1.23 Injecting Environment Variables
In a microservice, containerized application, environment variables are often used to pass configuration to an application.
It is possible to pass environment variable to a service via the dockercompose.
yml file
myservice:
environment:
MONGO_INITDB_ROOT_USERNAME: wasadmin
MONGO_INITDB_ROOT_PASSWORD: secret
1.24 runC Overview
Over the last few years, Linux has gradually gained a collection of features. Windows 10 and Windows Server 2016+, also added similar features. Those individual features have esoteric names like “control groups”, “namespaces”, “seccomp”, “capabilities”, “apparmor” and so on. Collectively, they are known as “OS containers” or sometimes lightweight virtualization”. Docker makes heavy use of these features and has become famous for it. Because “containers” are actually an array of complicated, sometimes arcane system features, they are integrated into a unified low-level component called runC. runC now available as a standalone tool which is a lightweight, portable container runtime. It includes all of the plumbing code used by Docker to interact with system features related to containers. It has no dependency on the rest of the Docker platform.
1.25 runC Features
- Full support for Linux namespaces, including user namespaces
- Native support for all security features available in Linux: Selinux, Apparmor, seccomp, control groups, capability drop, pivot_root, uid/gid dropping, etc. If Linux can do it, runC can do it.
- Native support for live migration, with the help of the CRIU team at Parallels
- Native support of Windows 10 containers is being contributed directly by Microsoft engineers
- Planned native support for Arm, Power, Sparc with direct participation and support from Arm, Intel, Qualcomm, IBM, and the entire hardware manufacturers ecosystem.
- Planned native support for bleeding edge hardware features – DPDK, sriov, tpm, secure enclave, etc.
1.26 Using runC
In order to use runc you must have your container in the format of an Open Container Initiative (OCI) bundle. If you have Docker installed you can use its export method to acquire a root filesystem from an existing Docker container.
# create the topmost bundle directory
mkdir /mycontainer
cd /mycontainer
# create the rootfs directory
mkdir rootfs
# export busybox via Docker into the rootfs directory
docker export $(docker create busybox) | tar -C rootfs -xvf –
After a root filesystem is populated you just generate a spec in the format of a config.json file inside your bundle.
runc spec
1.27 Running a Container using runC
The first way is to use the convenience command run that will handle creating, starting, and deleting the container after it exits.
# run as root
cd /mycontainer
runc run mycontainerid
The second way is to implement the entire lifecycle (create, start, connect, and delete the container), manually
# run as root
cd /mycontainer
runc create mycontainerid
# view the container is created and in the “created” state
runc list
# start the process inside the container
runc start mycontainerid
# after 5 seconds view that the container has exited and is now in the stopped
state
runc list
# now delete the container
runc delete mycontainerid
1.28 Summary
- Docker is a system for creating virtual environments which are, for all intents and purposes, lightweight virtual machines.

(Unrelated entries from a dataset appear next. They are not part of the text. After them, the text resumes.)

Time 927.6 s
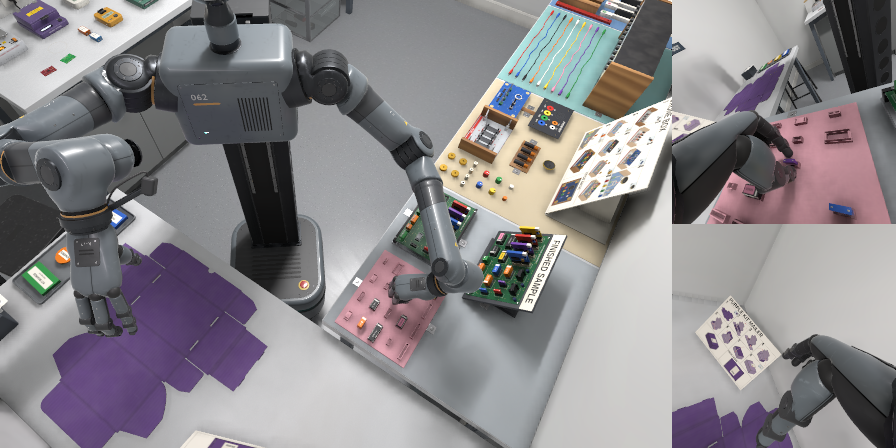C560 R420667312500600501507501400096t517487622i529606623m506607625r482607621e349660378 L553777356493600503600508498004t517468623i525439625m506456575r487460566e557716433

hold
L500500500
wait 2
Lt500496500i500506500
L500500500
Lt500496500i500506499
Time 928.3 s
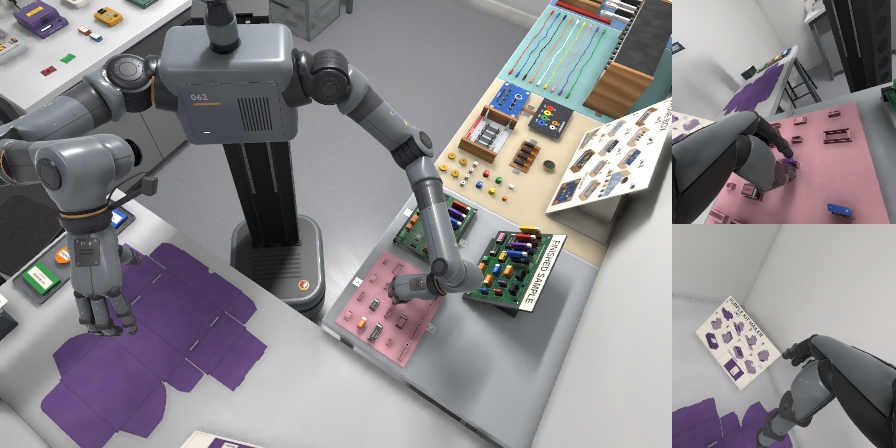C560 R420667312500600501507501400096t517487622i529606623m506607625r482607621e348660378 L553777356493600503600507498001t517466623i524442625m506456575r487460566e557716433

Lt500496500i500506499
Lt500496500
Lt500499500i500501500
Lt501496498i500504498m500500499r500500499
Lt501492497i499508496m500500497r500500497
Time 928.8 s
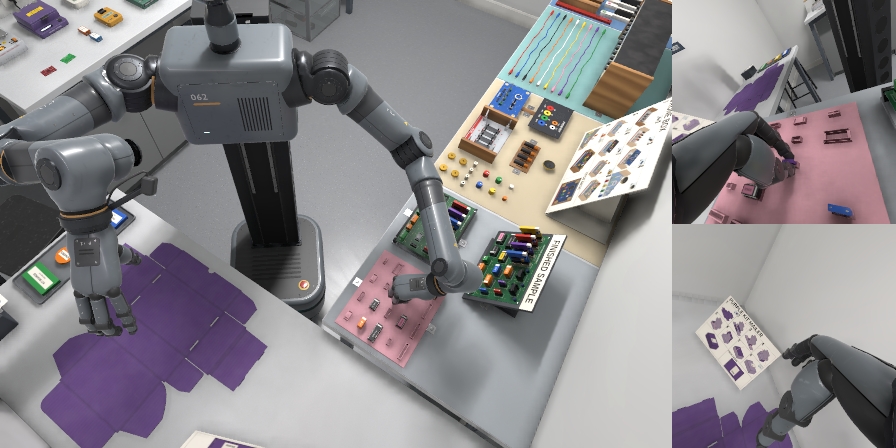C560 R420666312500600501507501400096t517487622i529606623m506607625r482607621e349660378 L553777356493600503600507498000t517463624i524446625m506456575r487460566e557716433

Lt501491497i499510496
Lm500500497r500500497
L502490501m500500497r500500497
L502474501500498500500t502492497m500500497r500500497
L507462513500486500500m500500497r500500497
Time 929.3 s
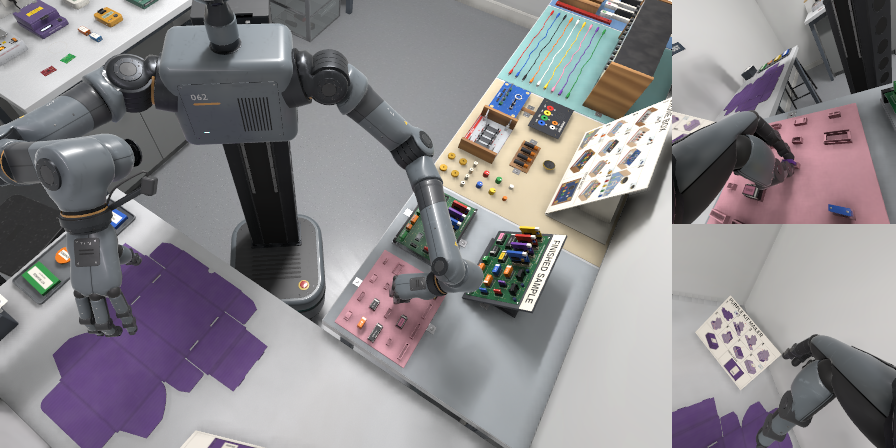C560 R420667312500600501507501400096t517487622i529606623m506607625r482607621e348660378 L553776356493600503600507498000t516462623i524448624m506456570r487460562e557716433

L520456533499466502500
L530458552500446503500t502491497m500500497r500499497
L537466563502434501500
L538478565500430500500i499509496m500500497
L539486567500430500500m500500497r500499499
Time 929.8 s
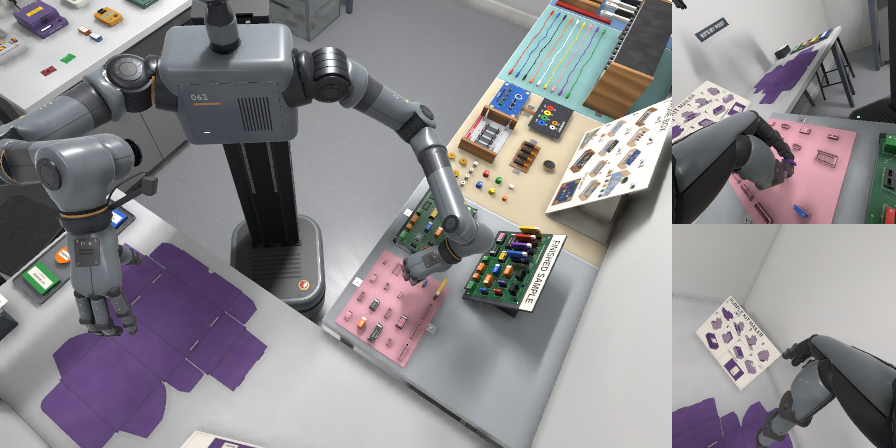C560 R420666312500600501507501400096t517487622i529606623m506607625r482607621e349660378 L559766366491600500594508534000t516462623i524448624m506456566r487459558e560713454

- Docker containers can only run the type of OS that matches the host’s OS.
- Docker containers are extremely lightweight (although not so robust and secure), allowing you to achieve a higher level of deployed application density compared with traditional VMs (10x more units!).
- On-demand provisioning of applications by Docket supports the Platform as- a-Service (PaaS)–style deployment and scaling.
- runC is a container runtime which has support for various containerization solutions.